To provide a scientific basis for the design and safety assessment of underground rock engineering, a combination of laboratory experiments and numerical simulations is employed, focusing on unanchored and anchored granite samples to capture their mechanical behavior during uniaxial compression tests. By comparing the macroscopic mechanical properties and the evolution of the force chain network, the research investigates the impact of fracture dip angles on the mechanical behavior of anchored granite samples from both macroscopic and microscopic viewpoints. It explores the evolution of the role of rock bolts in anchored granite samples containing fractures with varying dip angles, as well as the progression of the anchoring effect in granite with different fracture dips.

2. Research Methods

2.1. Uniaxial Compression Test

To ensure the tests closely reflect the actual project conditions, natural granite samples from Jining City, Shandong Province, are utilized. For the simulation of the anchor system, 8.8-grade low carbon alloy steel screws are selected, whose composition includes carbon (C), phosphorus (P), sulfur (S), and boron (B). The screws have an effective diameter of 3.88 mm, a length of 140 mm, and an elastic modulus of 121 GPa. The preparation of the granite-anchor composite samples involves several steps: initially, waterjet technology is employed to drill holes with a 6 mm diameter into the granite samples. The screws are then inserted into these holes, and a syringe is used to inject an anchoring filler. The filler is the anchoring agent, that fills the gap between the screw and the inner wall of the hole, ensuring the anchor adheres firmly to the hole. After allowing the anchors to cure for 1–2 days, shims, trays, and nuts are installed to complete the assembly. Figure 1 illustrates the schematic diagram of the final granite-anchor sample.
Considering the stress state of the granite samples and facilitating the recording of the deformation and rupture process of the samples, the MTS816 electro-hydraulic servo rock tester (MTS Systems Corporation, Eden Prairie, MN, USA) was used in this test. The maximum axial compression force of MTS816 is 1459 kN, which is used for uniaxial compression experiments on the granite samples, as shown in Figure 2. The test process was loaded by axial displacement control, with a displacement loading rate of 1.5 × 10−3 mm/s and a preset compression contact force of 1.0 kN.
The monitoring tools used in this study were digital image correlation (DIC), computerized tomography (CT), and polarized light microscopy.

2.2. Construction of Continuous-Discrete Coupled Numerical Models

To incorporate the effects of non-homogeneity, mineral composition, and microstructure on the fracture behavior of granite, in this section, the development of a 3D numerical model is presented. This model is constructed using the three-dimensional equivalent mineral crystal model (3D-GBM) in particle flow code 3D (PFC3D). PFC3D 6.0 software is a powerful particle analysis program that simulates the dynamic motion and interaction of aggregates composed of disks or spherical particles of any size. The detailed procedure is depicted in Figure 3.
To advance the construction of the numerical model incorporating granite and anchor samples, it is imperative to identify an appropriate method for simulating the anchor system. Utilizing the finite element method (FEM) for simulation can more accurately capture the elastic–plastic mechanical behavior of the anchor during the stress process while significantly reducing computational expenses. Consequently, in this study, a continuous-discrete coupling method was employed to develop the numerical model for the granite-anchor composite sample.

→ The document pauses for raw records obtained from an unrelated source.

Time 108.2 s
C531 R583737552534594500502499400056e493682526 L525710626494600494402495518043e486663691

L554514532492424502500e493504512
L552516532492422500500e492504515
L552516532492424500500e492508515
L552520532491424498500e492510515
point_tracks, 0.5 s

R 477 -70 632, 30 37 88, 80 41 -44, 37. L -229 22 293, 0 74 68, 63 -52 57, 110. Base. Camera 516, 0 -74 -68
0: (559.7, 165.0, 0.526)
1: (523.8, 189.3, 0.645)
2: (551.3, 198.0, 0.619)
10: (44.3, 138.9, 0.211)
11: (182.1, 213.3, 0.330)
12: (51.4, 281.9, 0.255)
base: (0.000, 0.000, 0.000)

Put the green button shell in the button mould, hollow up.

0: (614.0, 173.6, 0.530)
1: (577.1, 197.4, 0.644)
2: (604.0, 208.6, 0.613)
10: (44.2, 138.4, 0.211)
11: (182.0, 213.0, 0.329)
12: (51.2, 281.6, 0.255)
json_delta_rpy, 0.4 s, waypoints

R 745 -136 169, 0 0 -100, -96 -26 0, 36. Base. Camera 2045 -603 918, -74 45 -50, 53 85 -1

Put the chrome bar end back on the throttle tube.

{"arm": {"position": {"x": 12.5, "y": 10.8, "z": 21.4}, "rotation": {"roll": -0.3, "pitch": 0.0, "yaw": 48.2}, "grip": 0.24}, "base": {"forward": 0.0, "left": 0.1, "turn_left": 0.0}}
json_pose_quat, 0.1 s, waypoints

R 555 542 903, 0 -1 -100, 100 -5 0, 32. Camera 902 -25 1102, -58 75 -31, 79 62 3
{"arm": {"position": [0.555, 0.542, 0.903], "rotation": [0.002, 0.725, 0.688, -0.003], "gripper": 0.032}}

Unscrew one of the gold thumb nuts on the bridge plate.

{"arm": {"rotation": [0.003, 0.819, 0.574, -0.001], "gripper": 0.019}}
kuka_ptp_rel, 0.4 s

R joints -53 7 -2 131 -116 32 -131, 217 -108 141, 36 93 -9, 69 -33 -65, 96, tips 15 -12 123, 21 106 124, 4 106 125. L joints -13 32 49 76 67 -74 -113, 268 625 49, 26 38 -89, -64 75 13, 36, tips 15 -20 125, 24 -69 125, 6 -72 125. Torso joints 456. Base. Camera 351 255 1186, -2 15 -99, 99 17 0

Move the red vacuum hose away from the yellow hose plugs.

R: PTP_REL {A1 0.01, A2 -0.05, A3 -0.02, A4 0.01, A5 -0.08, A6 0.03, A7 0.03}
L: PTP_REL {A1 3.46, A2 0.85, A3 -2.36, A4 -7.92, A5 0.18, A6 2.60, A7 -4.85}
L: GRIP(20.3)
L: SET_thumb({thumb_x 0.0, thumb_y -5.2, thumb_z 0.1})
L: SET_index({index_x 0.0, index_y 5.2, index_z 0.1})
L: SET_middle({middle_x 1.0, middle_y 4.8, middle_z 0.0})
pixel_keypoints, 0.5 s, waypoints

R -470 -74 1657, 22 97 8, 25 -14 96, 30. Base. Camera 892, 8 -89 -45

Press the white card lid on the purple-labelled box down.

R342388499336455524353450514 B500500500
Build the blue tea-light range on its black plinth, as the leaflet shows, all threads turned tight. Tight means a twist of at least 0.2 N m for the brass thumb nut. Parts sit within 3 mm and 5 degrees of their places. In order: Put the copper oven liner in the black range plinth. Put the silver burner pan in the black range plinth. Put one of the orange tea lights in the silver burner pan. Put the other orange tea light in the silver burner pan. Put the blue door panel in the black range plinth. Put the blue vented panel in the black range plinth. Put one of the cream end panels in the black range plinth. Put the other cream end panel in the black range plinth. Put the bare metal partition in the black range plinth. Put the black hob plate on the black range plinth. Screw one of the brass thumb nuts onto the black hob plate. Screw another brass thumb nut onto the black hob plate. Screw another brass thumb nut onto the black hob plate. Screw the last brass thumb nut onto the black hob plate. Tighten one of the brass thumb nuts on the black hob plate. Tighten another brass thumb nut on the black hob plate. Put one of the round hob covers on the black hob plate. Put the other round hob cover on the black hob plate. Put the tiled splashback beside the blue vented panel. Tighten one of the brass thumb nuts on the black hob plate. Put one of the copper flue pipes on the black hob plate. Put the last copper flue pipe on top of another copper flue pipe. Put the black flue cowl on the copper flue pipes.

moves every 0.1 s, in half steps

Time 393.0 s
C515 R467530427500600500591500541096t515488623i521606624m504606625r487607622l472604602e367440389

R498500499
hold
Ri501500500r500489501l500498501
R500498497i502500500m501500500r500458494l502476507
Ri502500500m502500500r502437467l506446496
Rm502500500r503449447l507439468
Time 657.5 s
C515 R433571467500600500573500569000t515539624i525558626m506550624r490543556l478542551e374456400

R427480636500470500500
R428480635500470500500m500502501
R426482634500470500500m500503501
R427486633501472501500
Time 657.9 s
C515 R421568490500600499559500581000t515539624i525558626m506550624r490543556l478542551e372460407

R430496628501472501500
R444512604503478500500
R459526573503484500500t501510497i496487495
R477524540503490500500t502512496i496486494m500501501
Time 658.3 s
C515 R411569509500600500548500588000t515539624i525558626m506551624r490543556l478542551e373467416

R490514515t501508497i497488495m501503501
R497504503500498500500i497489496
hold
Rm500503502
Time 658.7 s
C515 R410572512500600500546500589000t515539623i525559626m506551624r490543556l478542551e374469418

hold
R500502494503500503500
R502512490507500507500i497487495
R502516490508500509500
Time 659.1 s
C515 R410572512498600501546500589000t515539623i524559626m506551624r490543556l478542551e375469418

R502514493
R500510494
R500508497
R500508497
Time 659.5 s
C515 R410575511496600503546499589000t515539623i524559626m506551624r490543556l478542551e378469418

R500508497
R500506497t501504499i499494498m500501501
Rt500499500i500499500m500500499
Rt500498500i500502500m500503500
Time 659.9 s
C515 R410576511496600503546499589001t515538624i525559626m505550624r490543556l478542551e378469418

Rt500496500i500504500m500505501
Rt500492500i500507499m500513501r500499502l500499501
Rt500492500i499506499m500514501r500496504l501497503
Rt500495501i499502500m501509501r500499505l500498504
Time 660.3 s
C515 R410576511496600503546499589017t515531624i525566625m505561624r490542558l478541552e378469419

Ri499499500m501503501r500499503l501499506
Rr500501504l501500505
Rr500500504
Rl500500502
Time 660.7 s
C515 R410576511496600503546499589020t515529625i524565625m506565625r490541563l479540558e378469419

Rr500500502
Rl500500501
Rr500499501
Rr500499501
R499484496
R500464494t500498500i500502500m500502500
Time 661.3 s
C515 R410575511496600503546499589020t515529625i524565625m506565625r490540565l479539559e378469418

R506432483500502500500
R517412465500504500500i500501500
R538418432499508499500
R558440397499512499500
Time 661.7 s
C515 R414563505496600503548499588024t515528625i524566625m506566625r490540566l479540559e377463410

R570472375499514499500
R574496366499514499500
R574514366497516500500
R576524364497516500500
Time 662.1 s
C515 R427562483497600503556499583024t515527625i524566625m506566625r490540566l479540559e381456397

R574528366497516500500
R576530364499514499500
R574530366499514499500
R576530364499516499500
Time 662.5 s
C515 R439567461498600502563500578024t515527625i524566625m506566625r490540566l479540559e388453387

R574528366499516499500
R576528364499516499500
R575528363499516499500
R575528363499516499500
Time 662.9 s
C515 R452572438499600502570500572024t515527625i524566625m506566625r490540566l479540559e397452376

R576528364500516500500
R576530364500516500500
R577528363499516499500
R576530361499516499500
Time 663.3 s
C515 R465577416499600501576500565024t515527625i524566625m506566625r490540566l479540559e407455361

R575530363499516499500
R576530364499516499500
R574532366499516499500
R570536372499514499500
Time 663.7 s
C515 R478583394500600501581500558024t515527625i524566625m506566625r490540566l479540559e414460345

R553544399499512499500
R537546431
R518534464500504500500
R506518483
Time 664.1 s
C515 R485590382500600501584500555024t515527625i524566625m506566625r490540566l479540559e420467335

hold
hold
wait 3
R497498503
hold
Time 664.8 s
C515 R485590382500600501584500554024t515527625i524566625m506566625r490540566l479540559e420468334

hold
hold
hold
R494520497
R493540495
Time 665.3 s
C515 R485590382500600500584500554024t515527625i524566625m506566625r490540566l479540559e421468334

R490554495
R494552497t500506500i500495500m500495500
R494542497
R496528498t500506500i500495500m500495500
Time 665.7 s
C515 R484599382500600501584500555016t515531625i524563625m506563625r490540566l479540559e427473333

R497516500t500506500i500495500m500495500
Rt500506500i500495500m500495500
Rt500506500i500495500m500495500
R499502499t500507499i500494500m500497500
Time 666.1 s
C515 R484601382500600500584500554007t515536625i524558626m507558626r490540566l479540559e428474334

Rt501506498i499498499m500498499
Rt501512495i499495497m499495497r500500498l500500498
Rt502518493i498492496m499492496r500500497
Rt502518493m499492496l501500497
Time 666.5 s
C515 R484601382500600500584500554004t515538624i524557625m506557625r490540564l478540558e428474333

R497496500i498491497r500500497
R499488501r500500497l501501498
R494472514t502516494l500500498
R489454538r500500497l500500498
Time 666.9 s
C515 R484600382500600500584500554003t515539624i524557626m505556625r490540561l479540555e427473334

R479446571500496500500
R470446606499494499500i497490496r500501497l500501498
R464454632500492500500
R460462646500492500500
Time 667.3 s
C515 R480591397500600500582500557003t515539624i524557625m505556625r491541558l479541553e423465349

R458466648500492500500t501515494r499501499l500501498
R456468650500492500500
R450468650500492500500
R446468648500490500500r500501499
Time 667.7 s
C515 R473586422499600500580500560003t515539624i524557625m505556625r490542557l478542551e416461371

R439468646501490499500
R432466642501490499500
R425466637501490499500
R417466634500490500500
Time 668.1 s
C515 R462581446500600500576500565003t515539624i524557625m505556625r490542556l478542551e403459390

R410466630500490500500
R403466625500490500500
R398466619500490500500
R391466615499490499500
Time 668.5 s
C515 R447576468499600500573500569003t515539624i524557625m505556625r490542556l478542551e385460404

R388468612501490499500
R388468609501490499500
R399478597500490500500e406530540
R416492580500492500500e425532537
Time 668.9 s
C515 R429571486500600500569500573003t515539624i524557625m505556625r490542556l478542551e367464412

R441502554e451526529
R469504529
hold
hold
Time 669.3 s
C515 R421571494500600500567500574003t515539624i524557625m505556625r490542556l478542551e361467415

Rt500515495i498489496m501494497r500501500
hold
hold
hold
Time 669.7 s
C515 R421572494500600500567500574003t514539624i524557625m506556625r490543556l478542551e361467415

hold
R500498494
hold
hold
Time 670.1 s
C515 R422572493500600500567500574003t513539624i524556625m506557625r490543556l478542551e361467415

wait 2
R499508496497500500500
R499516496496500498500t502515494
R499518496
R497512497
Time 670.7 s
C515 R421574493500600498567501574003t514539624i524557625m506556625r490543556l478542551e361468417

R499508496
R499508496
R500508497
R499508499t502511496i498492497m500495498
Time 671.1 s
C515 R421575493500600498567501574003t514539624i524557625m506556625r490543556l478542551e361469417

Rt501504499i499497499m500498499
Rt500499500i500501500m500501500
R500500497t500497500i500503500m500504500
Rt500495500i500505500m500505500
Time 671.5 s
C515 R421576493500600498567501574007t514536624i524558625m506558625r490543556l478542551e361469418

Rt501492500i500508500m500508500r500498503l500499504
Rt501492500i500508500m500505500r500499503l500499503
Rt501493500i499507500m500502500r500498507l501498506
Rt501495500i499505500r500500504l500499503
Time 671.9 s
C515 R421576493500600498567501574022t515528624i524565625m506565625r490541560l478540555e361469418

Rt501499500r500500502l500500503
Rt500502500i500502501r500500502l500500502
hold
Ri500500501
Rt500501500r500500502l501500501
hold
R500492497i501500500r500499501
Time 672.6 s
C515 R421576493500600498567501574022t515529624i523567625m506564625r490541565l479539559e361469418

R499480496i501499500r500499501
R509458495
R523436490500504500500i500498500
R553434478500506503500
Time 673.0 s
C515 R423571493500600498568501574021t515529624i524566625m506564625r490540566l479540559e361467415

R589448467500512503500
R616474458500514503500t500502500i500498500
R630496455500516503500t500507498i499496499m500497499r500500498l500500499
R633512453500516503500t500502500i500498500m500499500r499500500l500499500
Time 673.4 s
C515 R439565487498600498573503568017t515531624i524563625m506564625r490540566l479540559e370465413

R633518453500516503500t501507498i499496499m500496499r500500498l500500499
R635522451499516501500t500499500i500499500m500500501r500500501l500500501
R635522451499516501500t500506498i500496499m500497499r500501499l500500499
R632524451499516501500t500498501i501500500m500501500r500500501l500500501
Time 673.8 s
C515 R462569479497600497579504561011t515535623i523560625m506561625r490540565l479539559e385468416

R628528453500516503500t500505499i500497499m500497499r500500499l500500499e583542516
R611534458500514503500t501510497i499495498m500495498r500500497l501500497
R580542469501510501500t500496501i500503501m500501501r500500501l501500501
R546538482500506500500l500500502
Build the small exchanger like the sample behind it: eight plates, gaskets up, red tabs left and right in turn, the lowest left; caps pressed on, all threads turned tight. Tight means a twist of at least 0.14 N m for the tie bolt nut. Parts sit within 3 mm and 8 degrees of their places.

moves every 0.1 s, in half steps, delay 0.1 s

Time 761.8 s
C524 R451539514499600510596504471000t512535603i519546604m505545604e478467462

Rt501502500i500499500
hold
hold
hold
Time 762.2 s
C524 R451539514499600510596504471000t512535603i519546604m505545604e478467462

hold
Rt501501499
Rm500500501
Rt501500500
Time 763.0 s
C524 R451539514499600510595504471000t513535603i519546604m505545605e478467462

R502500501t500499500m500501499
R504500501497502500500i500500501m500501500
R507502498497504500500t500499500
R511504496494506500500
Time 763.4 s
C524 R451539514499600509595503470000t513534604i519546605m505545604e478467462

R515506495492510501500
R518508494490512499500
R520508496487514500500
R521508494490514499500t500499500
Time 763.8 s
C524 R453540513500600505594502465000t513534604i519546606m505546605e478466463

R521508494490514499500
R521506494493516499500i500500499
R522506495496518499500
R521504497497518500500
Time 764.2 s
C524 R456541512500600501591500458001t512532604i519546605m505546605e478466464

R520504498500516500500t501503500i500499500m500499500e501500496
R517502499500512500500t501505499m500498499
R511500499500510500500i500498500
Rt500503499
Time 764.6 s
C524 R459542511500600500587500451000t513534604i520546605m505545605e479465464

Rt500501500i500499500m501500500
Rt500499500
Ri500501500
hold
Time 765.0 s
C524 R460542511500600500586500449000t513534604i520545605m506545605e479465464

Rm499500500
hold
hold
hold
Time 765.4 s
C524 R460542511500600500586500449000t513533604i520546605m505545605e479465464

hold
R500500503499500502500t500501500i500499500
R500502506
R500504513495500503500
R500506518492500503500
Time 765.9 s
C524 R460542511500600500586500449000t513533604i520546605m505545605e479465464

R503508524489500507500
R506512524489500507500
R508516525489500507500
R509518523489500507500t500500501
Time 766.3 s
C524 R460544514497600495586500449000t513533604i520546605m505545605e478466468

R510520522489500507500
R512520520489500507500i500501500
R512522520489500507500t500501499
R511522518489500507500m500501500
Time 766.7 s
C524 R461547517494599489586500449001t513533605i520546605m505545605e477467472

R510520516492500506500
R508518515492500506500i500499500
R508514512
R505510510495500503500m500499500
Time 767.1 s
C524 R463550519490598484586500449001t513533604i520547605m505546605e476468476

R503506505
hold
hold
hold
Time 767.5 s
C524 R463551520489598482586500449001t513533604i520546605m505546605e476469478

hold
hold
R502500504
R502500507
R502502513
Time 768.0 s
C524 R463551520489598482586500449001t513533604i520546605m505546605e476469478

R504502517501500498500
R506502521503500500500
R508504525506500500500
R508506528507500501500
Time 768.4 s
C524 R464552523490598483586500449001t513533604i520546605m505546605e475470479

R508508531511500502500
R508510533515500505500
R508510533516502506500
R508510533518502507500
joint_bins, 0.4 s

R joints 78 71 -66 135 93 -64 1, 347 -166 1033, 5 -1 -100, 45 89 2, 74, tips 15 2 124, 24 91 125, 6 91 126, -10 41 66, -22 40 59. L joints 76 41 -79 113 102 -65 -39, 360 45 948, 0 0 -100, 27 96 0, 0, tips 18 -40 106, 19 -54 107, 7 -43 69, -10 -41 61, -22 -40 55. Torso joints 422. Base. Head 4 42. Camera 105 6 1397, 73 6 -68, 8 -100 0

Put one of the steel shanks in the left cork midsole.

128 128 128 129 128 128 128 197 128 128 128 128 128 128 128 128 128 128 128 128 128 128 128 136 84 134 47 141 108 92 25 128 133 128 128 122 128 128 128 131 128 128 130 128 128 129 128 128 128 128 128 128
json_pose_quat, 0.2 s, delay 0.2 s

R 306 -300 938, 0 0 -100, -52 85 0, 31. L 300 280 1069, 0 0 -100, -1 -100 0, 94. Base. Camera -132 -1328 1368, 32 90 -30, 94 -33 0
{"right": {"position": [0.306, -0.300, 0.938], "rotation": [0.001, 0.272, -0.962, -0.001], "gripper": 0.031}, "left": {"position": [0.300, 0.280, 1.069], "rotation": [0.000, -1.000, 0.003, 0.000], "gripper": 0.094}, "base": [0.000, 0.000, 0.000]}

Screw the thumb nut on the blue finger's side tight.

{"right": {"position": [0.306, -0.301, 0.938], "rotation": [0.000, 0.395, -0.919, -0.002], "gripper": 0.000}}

2.3. Quantitative Analysis and Representation of Force Chain Network

The force chain network is a model formed by the interweaving of force chain structures within granular materials. According to particle material mechanics, particles in a granular system are squeezed together under external loads to form a network. This network, known as the connection network between particle materials, consists of contact paths that form force chains and force chain networks. Consequently, the failure and fracture of particles and bonds within rock materials can be explored through the analysis of force chain networks.
The built-in program of the PFC3D software can extract the values of the unit vectors of the internal force chain of the specimen in the x, y, and z directions in 3D space during the loading process. The center of the rose diagram is the coordinate origin, and the direction of the coordinate axis is consistent with the direction of the specimen placement, as shown in Figure 4. The 3D rose diagrams, also known as 3D group configuration diagrams, are widely used to show the distribution of force chains in 3D space [43,44]. The tendency in the rose diagram is the tendency of the force chain, and the height and color of individual columns can illustrate the number of force chains distributed on this tendency.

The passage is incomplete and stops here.